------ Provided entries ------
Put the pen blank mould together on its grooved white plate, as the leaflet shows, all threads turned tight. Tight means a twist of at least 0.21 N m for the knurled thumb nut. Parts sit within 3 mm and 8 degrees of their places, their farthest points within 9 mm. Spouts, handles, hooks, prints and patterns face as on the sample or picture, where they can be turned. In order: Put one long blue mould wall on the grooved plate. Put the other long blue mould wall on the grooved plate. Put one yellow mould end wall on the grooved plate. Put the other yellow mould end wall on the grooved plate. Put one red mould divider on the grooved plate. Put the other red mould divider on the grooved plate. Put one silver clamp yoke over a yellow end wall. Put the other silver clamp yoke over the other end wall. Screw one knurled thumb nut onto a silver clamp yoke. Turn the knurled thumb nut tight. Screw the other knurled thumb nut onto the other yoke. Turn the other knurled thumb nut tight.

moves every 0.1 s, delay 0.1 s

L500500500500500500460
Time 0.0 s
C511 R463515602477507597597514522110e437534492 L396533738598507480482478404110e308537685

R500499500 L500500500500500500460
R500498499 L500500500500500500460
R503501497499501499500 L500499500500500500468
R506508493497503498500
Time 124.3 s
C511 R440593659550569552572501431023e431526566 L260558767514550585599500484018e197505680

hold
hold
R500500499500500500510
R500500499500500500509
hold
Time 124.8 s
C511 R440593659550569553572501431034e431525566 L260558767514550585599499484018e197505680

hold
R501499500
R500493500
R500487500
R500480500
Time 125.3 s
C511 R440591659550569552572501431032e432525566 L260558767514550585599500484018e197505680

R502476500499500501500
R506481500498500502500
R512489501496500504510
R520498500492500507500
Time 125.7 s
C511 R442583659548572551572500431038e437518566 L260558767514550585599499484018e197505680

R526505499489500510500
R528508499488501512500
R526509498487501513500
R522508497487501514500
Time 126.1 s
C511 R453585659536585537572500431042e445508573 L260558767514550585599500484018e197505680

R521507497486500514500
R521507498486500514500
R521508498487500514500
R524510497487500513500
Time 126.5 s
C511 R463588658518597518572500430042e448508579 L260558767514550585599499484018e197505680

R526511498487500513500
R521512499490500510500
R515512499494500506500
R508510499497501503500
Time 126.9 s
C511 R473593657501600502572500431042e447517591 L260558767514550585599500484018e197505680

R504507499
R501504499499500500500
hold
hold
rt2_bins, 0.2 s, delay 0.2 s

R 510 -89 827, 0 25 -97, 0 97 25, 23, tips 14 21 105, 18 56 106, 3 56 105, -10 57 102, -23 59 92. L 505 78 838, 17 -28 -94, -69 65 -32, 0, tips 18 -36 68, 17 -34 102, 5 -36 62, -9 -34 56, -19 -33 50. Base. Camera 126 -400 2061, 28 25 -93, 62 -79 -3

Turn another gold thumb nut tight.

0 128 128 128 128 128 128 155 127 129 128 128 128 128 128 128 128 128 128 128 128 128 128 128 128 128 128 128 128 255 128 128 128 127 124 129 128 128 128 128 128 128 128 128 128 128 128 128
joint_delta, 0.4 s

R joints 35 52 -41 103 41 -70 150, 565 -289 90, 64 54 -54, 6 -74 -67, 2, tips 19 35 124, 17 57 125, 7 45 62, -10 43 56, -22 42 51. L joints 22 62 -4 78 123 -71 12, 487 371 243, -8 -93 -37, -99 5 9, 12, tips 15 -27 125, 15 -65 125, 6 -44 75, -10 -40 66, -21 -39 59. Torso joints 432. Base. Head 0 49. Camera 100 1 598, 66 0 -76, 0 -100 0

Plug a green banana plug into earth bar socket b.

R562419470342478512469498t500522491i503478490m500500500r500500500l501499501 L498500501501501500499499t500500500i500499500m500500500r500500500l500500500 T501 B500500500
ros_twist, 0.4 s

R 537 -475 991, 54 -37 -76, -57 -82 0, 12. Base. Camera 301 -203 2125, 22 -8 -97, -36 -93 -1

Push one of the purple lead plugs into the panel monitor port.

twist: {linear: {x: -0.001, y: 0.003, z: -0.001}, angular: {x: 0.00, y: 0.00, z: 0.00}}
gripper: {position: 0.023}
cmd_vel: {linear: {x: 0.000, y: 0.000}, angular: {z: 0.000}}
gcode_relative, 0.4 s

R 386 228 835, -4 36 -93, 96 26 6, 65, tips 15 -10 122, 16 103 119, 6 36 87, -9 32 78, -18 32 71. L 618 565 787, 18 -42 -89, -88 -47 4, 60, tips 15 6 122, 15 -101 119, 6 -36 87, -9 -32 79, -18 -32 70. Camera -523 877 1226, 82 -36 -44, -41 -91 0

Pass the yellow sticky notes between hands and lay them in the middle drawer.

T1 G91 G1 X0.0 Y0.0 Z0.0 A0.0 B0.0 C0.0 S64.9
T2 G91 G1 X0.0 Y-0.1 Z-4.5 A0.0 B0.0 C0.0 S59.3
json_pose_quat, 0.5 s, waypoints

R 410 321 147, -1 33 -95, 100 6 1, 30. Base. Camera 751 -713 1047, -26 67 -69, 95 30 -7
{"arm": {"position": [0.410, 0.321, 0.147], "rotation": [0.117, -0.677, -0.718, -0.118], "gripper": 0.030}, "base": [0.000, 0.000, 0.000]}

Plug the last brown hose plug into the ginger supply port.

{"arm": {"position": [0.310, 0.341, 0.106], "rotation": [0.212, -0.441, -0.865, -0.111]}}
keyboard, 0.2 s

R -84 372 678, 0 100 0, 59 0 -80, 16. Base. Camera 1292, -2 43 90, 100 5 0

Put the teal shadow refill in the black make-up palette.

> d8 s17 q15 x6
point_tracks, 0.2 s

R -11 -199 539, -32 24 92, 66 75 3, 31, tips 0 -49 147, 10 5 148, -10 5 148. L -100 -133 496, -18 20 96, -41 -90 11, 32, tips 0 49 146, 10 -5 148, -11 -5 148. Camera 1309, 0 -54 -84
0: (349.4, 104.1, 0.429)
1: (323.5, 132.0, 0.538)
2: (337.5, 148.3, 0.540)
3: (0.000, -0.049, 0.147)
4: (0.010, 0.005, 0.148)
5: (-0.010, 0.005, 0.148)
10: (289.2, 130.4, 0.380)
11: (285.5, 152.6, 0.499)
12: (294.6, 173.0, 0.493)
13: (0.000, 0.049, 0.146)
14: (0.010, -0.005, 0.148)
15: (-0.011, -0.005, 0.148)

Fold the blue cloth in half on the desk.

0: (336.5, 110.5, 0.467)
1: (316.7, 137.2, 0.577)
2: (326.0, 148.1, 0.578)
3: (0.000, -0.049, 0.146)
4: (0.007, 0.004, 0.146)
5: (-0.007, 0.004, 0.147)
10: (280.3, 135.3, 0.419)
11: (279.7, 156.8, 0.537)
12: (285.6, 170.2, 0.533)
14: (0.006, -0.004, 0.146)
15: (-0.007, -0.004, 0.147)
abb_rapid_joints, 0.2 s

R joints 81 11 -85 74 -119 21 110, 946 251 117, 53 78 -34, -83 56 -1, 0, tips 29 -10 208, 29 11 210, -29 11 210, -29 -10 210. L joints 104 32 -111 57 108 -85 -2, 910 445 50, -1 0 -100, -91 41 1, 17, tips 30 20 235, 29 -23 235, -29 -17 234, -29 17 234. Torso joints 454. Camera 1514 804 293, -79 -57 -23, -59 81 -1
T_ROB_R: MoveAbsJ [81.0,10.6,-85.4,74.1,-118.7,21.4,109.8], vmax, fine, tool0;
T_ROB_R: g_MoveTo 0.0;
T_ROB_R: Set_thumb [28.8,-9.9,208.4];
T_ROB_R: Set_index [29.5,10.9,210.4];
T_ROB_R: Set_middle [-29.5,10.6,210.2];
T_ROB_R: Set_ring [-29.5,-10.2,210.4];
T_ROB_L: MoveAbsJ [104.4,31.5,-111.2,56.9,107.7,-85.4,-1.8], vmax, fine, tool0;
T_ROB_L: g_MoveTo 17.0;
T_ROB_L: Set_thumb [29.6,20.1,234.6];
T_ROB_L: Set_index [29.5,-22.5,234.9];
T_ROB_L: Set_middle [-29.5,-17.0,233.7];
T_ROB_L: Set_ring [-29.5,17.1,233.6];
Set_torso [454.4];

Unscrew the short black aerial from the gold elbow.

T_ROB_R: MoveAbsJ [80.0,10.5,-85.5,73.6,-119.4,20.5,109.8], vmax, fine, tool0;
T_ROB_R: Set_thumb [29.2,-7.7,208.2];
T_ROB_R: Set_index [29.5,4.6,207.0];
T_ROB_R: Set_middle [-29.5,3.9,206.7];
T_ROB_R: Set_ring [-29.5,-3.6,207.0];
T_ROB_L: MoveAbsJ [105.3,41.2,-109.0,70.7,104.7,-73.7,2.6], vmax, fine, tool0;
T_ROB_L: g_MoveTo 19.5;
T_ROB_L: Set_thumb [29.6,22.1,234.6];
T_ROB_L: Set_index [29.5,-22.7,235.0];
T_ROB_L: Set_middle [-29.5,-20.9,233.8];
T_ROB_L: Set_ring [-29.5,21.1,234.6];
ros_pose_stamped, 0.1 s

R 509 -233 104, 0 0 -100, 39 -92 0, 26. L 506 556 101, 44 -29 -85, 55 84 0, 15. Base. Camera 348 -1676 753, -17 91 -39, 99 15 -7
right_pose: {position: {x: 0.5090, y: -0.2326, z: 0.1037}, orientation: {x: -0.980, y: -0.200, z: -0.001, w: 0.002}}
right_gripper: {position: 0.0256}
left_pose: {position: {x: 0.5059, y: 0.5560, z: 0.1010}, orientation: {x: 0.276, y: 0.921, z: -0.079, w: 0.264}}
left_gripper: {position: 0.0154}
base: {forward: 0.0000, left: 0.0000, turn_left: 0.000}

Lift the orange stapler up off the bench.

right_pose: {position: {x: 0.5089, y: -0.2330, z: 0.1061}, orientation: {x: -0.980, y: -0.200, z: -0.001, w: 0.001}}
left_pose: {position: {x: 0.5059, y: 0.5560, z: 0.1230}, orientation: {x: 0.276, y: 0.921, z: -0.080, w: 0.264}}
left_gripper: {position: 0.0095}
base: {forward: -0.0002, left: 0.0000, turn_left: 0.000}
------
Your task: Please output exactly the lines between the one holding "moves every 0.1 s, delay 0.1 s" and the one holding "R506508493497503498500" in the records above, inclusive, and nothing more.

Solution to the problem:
moves every 0.1 s, delay 0.1 s

L500500500500500500460
Time 0.0 s
C511 R463515602477507597597514522110e437534492 L396533738598507480482478404110e308537685

R500499500 L500500500500500500460
R500498499 L500500500500500500460
R503501497499501499500 L500499500500500500468
R506508493497503498500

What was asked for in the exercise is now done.